Wednesday, November 13, 2024

Midnight-spirit! (Part 1 of 2)

 Midnight spirit!
 
Mountain shadows shade to deep purple in dark seeping hours after midnight when the desert sands cool-out in a blue-black silver pin light canopy as cool wind favors toward a cold chill.

Cabin sized rounded boulders in a giant jumble reflect indirect starlight illumining softness; nature’s own magician’s trick-of-misdirection disguising the cold, hard reality of unkempt chaos of the strewn gargantuans suggesting a vacant logical order to the enigma. They invite “fun” for the climbing and exploring to any of a curious purpose filled with Appreciation for an awesome adventure. The shapes and shadows, a black-white daguerreotype wraith-of-stealth in the near-of-darkness, like nectar to the ambitious bee, tempts a yearning, demanding satisfaction-of-the-spirit desire. A silent ancient spirit portal-call of the Anasazi to awaken Appreciation before it is, indeed, soon-too-late for innocent curiosity to defy coming sophisticated adult negative reasoning thus demanding a proper consideration of logic to affirm some accepted behavior.

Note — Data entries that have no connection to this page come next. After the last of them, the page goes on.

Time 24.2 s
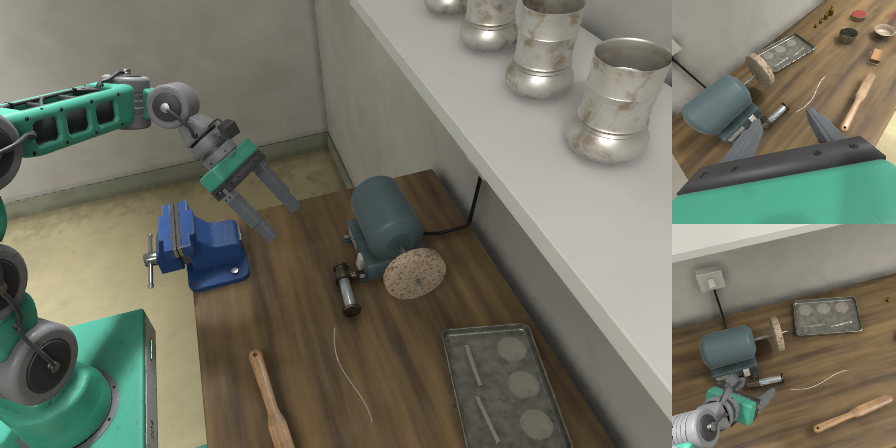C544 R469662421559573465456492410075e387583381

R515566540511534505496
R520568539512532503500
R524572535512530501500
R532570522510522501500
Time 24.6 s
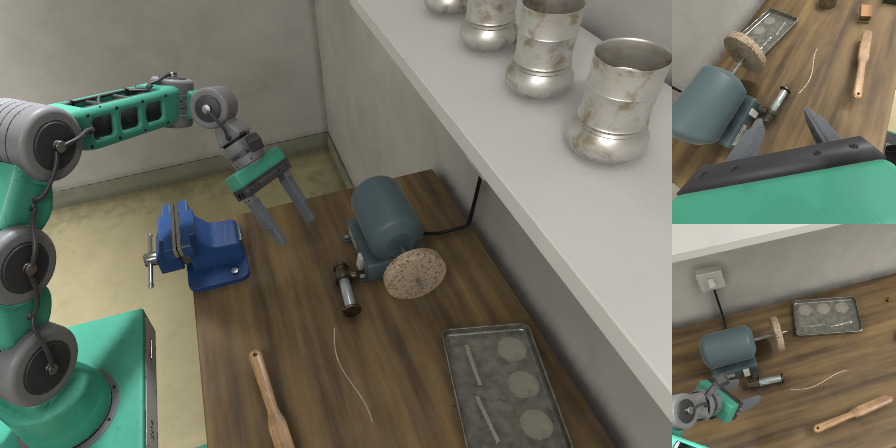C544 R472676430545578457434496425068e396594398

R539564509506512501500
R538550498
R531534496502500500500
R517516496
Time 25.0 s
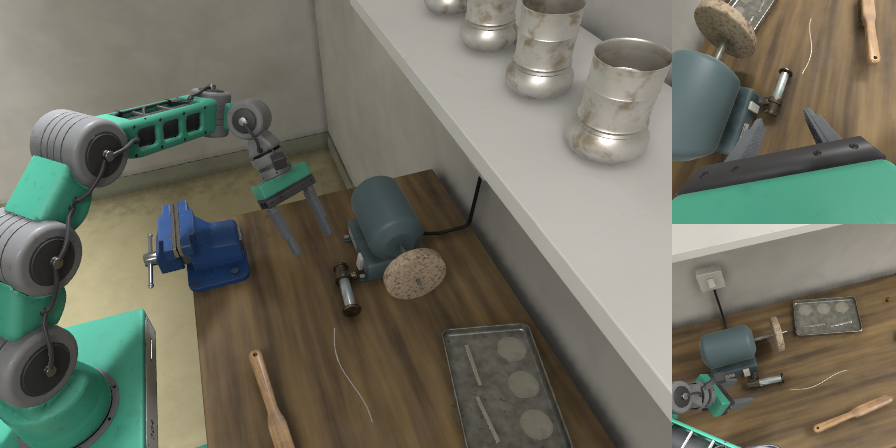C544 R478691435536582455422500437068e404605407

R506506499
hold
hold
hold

Refined ears perked in a forward attention at the piqued-note howl of a lonesome coyote skulking in the grey shaded-shadows of obfuscated foothills issuing a lamenting reverie for a hopeful sought-after mate or the recall to a scattered pack of kin and cousins offering a “meeting-of-the-minds” to entertain a hunting foray en-masse though the usual modus-operandi of the species requires stealth in aloof aloneness in the fun chase of some quarry.


Sa-kam-ta
instinctively processed the “howl” instantly determining its direction and distance along with a translation-in-meaning to the intent of the eerie call-in-the-night.
The mountain bred mustang flared wide nostrils testing the proximate aromas hanging on cold, thin air immediately concluding nothing amiss in his immediacy, as he had well anticipated and expected; the wild “dog” was at least a half-mile off, across the wide arroyo, sitting on a shadowed-boulder surveying his immediate surroundings as he surveilled the rugged terrain for a rabbit or rodent which might well serve as “dinner” or simply waiting to slake a thirst from the stream. Sometimes, Sa-kam-ta knew, intuitively, the wild in the coyote simply demanded a “howl”-in-the-night to forestall a feeling of total loneliness and abandonment.